Developers, said they hope all of the Port Covington neighborhood, of which they own about 80% of the real estate, will embrace the new name. Other developers are operating separately in Port Covington, some building homes while Under Armour is building a global headquarters on 50 acres owned by the company.

The rebranding comes at a time when the project’s first five buildings are nearing completion, including two office buildings and three residential buildings, with the the first office tenants and apartment residents to start moving in early next year. The 1.1 million square feet of offices, apartments, a hotel, retail and parks is the $500 million first phase of a project eventually planned to hold 14 million square feet on 235 acres.

“Baltimore is an incredibly special place to me — it is home — and it is rewarding to see the culmination of all the great work that has been done to-date,” said Plank, principal and CEO of Sagamore Ventures, in Tuesday’s announcement.

An official grand opening for Baltimore Peninsula is being planned for next September.

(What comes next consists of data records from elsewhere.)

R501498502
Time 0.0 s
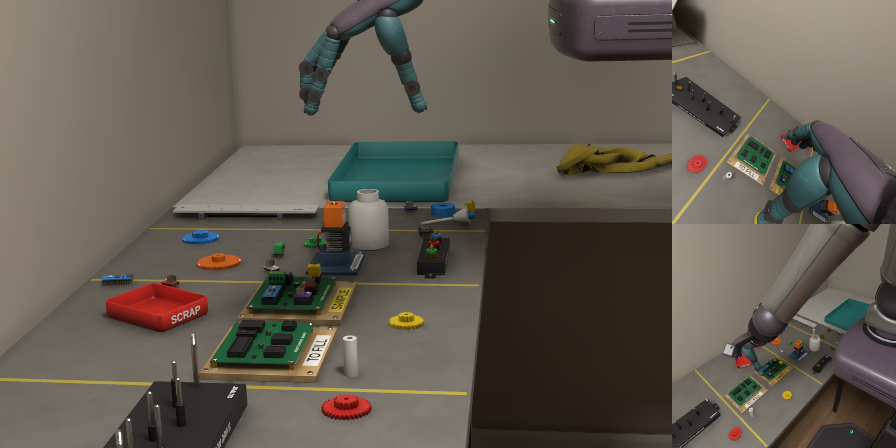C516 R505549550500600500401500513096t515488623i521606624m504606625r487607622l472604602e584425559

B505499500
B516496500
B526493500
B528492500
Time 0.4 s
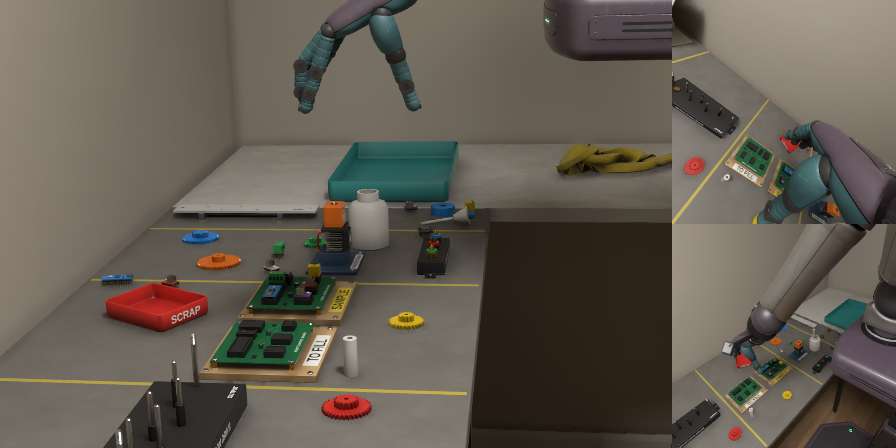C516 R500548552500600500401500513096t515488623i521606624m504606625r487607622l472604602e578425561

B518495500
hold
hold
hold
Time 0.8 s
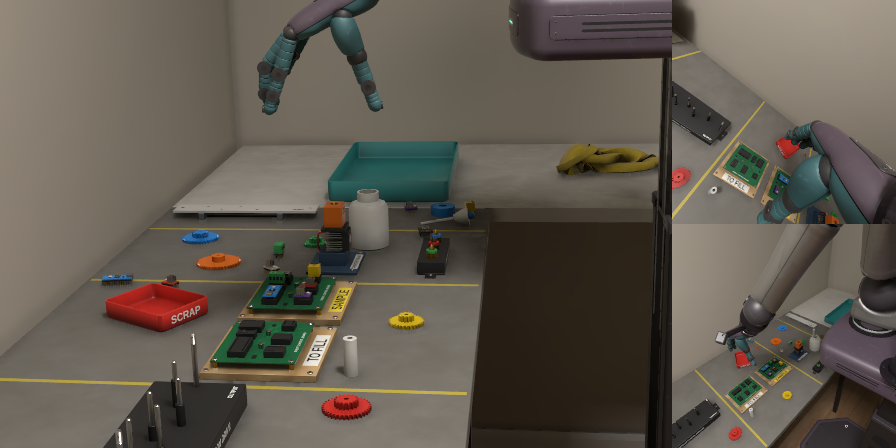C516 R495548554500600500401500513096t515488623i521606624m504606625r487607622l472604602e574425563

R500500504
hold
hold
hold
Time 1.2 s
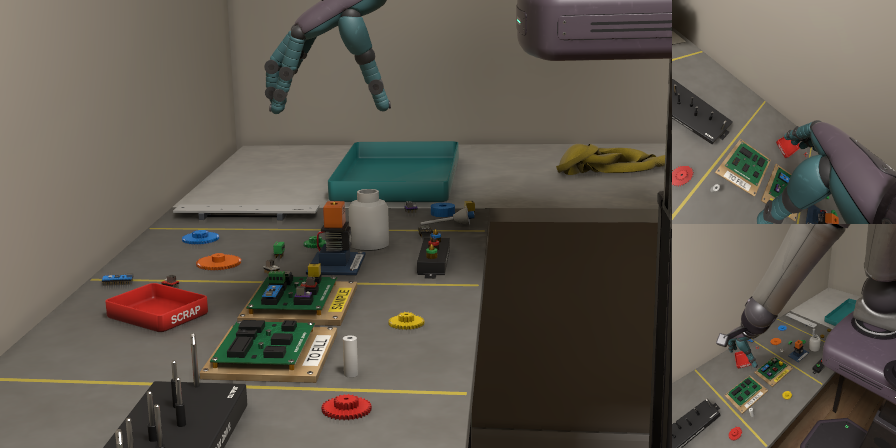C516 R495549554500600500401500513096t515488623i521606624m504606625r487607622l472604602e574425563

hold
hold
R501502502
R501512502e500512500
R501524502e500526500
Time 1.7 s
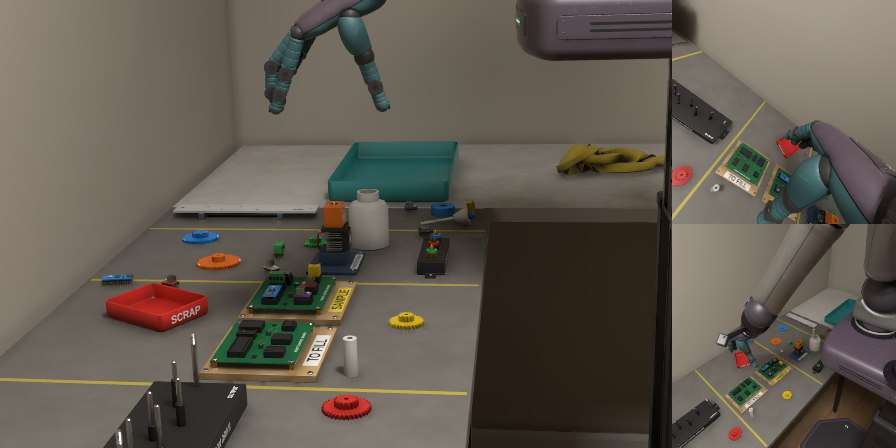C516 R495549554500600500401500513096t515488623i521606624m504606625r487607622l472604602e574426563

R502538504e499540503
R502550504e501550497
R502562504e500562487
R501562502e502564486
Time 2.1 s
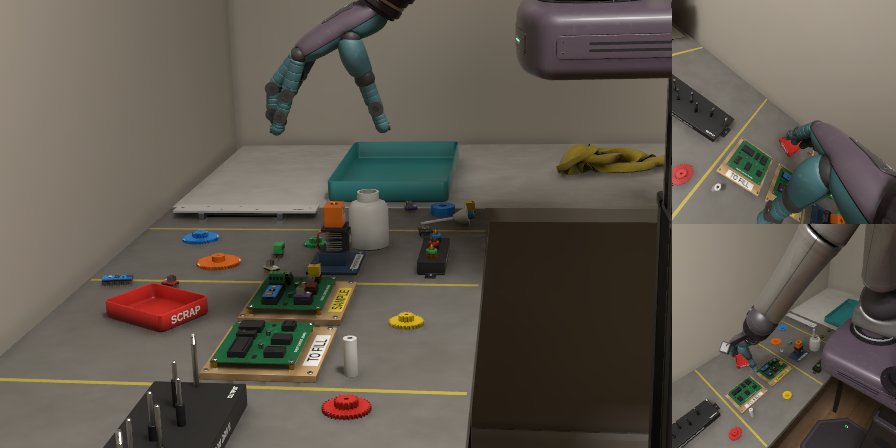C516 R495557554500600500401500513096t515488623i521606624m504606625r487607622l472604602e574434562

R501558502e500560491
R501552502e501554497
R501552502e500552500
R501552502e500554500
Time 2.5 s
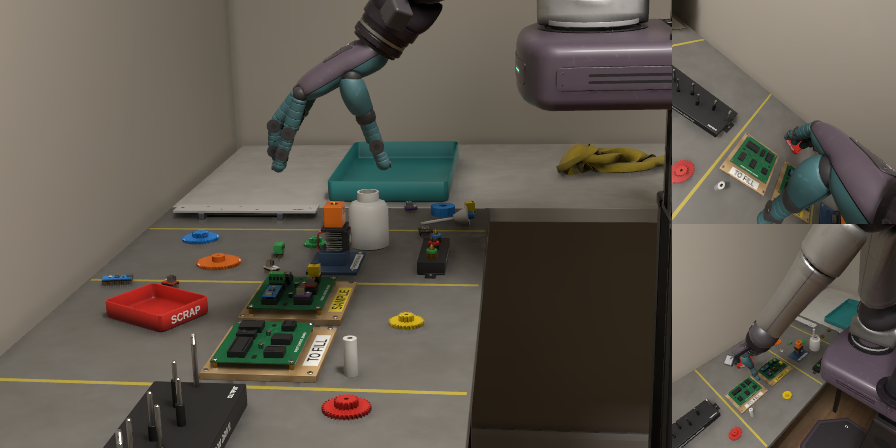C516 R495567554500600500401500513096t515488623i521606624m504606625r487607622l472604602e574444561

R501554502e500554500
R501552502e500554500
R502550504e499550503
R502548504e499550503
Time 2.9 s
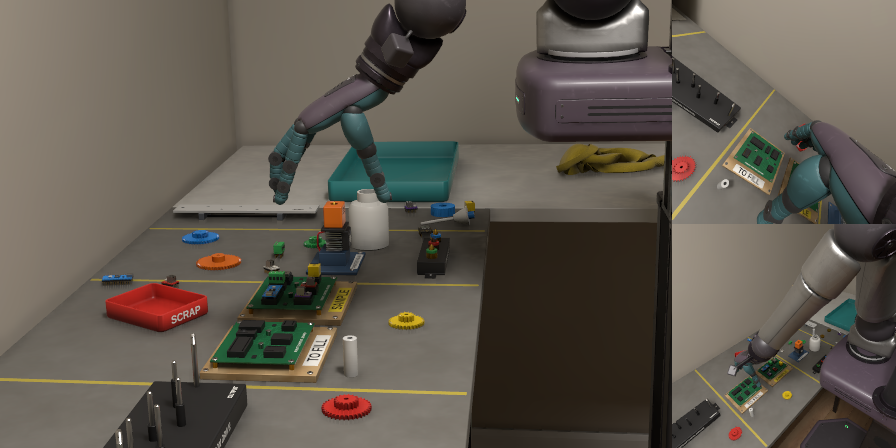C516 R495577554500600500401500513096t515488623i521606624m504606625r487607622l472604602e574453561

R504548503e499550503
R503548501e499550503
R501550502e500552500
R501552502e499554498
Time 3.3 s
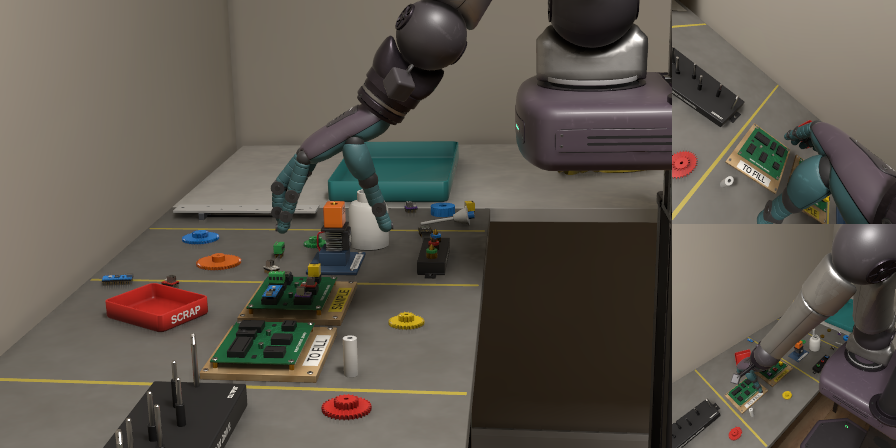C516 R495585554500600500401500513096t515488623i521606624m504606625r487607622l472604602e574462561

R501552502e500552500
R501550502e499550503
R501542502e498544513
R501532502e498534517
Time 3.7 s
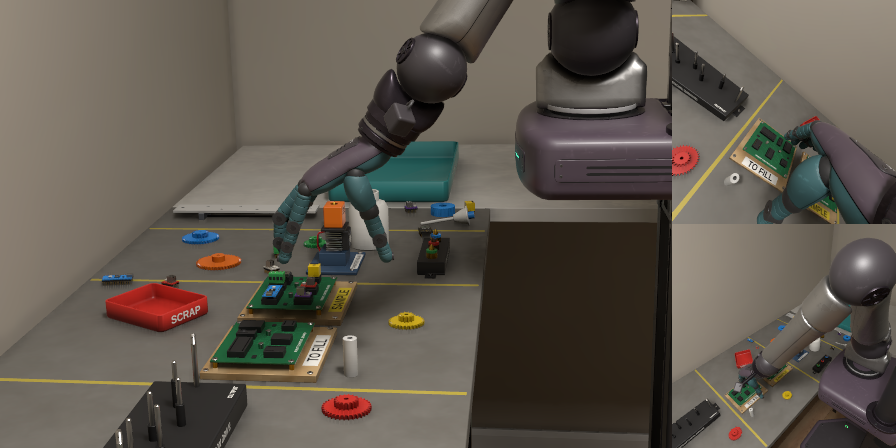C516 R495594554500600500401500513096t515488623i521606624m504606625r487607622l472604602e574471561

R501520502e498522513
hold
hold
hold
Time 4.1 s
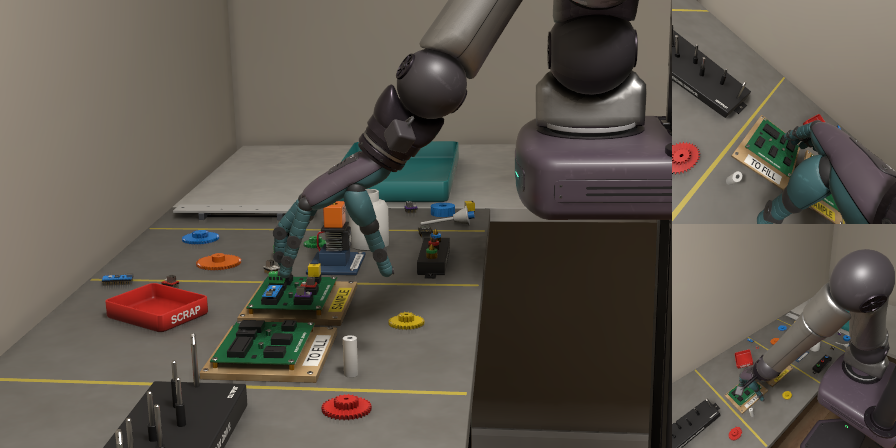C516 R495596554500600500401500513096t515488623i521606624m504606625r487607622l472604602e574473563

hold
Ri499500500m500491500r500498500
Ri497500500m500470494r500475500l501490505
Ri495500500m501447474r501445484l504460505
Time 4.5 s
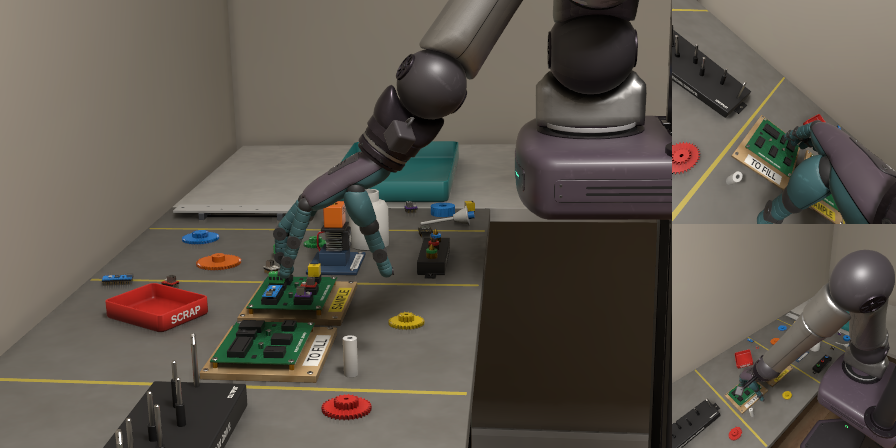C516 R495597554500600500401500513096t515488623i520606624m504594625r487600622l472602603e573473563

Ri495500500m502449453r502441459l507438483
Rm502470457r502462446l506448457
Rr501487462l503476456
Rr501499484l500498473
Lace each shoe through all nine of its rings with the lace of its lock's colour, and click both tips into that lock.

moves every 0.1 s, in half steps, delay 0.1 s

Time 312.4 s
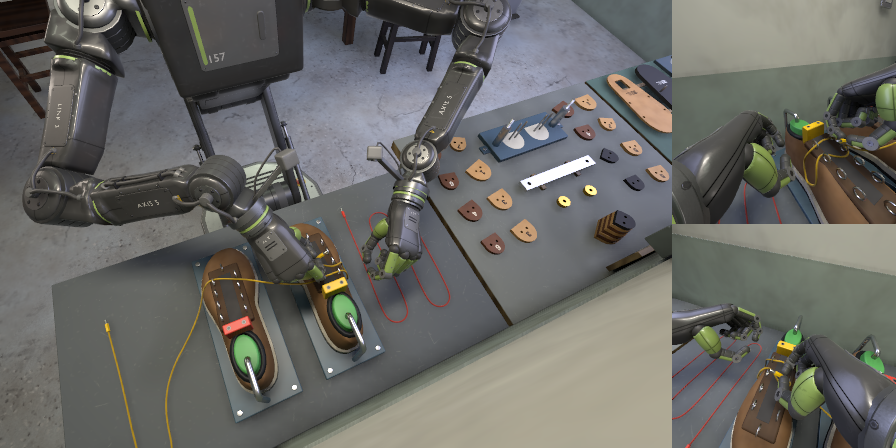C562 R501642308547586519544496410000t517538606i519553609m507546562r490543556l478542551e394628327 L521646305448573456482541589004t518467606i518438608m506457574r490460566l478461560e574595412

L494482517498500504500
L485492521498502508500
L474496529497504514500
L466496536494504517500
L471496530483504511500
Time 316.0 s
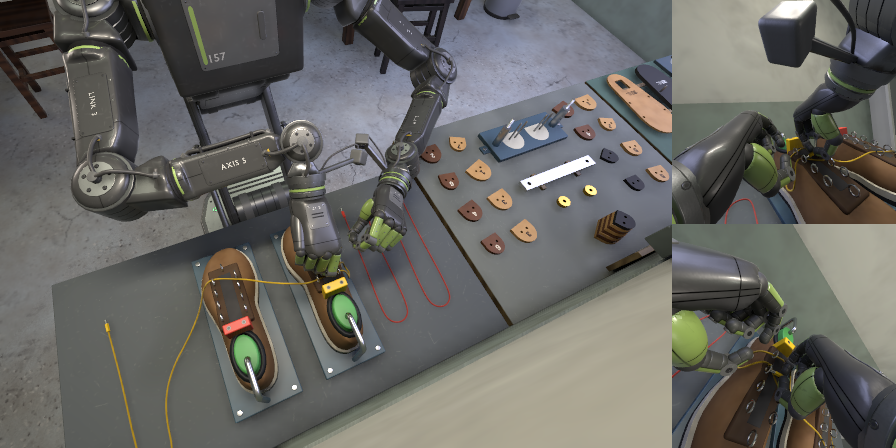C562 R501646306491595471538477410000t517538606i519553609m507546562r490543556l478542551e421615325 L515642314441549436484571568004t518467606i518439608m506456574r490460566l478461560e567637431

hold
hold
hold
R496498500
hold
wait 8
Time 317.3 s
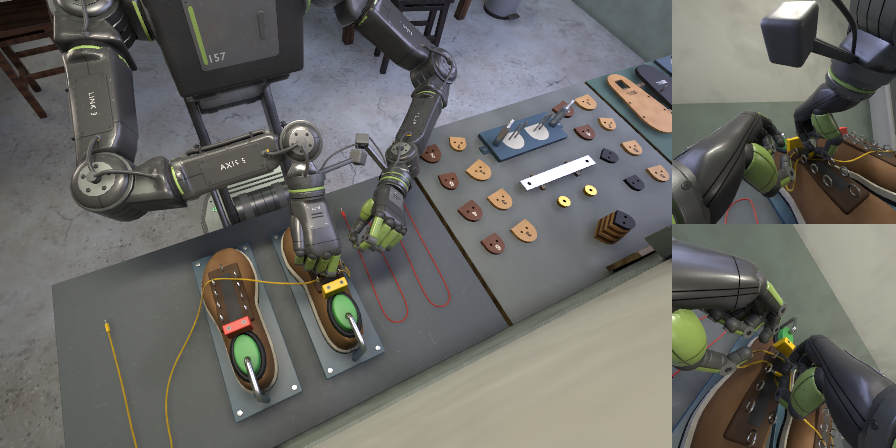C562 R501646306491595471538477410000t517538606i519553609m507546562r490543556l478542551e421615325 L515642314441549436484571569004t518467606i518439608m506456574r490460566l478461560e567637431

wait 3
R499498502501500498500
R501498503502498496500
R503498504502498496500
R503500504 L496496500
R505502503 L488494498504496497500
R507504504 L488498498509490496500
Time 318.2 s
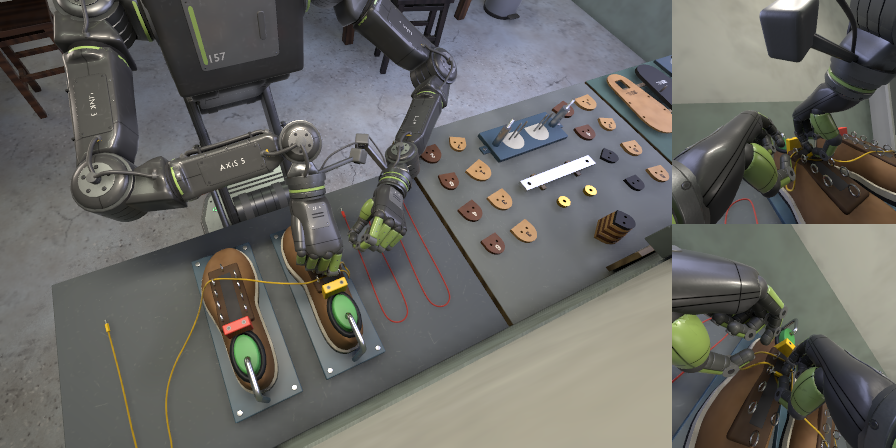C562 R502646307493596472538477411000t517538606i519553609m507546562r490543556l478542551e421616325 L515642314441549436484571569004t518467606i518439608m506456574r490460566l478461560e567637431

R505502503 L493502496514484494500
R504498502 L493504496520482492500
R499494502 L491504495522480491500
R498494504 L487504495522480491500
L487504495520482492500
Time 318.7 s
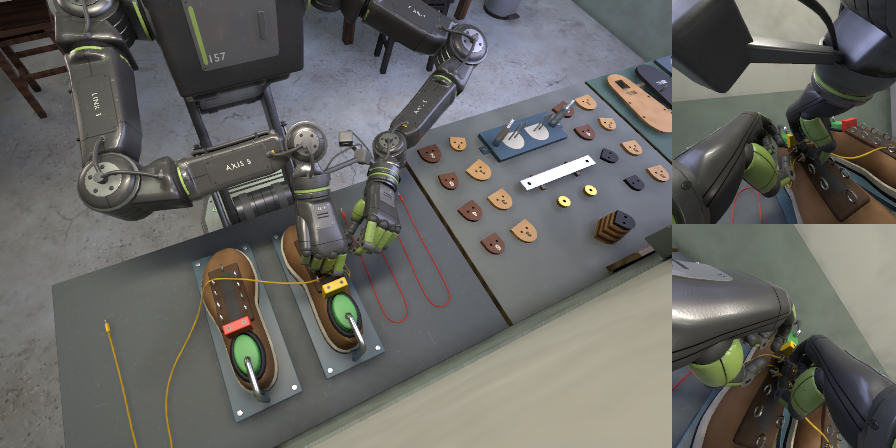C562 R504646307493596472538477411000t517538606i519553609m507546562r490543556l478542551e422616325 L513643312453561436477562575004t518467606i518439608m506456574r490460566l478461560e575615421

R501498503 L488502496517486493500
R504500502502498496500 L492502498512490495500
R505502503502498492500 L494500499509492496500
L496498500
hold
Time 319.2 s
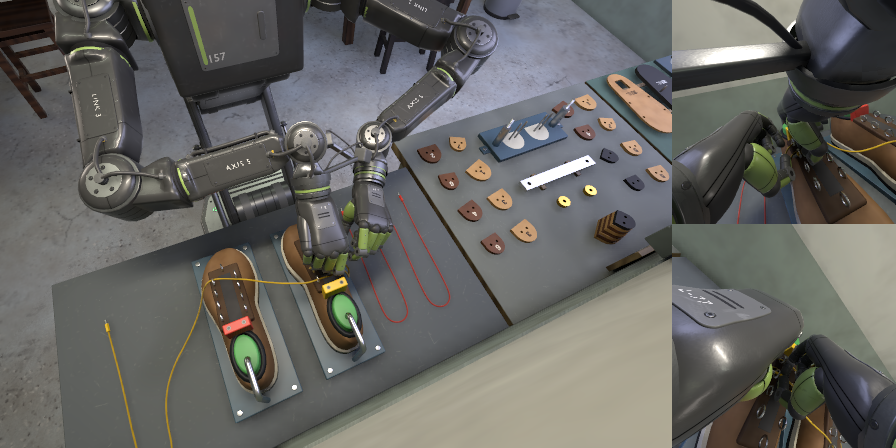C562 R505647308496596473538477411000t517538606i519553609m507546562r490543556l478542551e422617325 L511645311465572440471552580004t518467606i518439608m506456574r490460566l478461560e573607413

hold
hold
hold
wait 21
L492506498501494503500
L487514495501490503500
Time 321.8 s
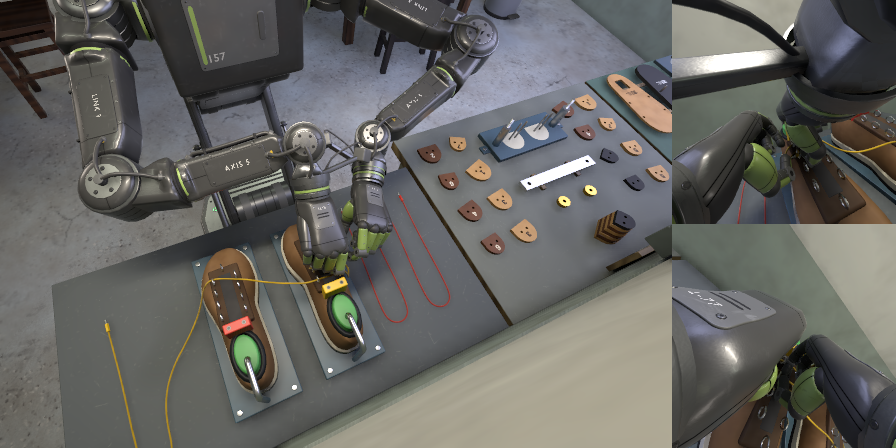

Gilmartin said developers are working on finalizing leases with two tenants for the office building on the newly named House Street by the first quarter of next year, which would fully occupy the building. One of those tenants is expected to be CFG Bank. A second office building will house Rye Street Market, and H. Chambers Co., an architecture and interior design firm, will move into 9,000 square feet in that building in March.

“The philosophy for the commercial space is not to cannibalize the Inner Harbor and to move tenants around Baltimore but to go wider on a national strategy,” Gilmartin said.

The five buildings under construction in Port Covington, which is being renamed Baltimore Peninsula, are shown in this file photo. They are the first phase of a larger redevelopment of the area.
The five buildings under construction in Port Covington, which is being renamed Baltimore Peninsula, are shown in this file photo. They are the first phase of a larger redevelopment of the area. (Jerry Jackson/Baltimore Sun)

The first phase also includes 250 Mission, a 162-unit apartment building, and Rye House, a 254-unit apartment building, a 121-unit residential building with an extended-stay hotel, a parking garage and a park. Leasing for the apartments will start in the first quarter and the first residents are expected to move in by March.

Sagamore’s Port Covington project has sprouted alongside its earlier developments, Rye Street Tavern and Sagamore Spirit Distillery. The Baltimore Sun leases its office in the Port Covington development.

Developers hope to announce the start of another office building next year, with a company headquarters type of tenant in place, and another apartment building, Gilmartin said.

“Obviously with the headwinds in the economy, it remains to be seen if we can do that,” she said, though “the residential market is quite robust in Baltimore.”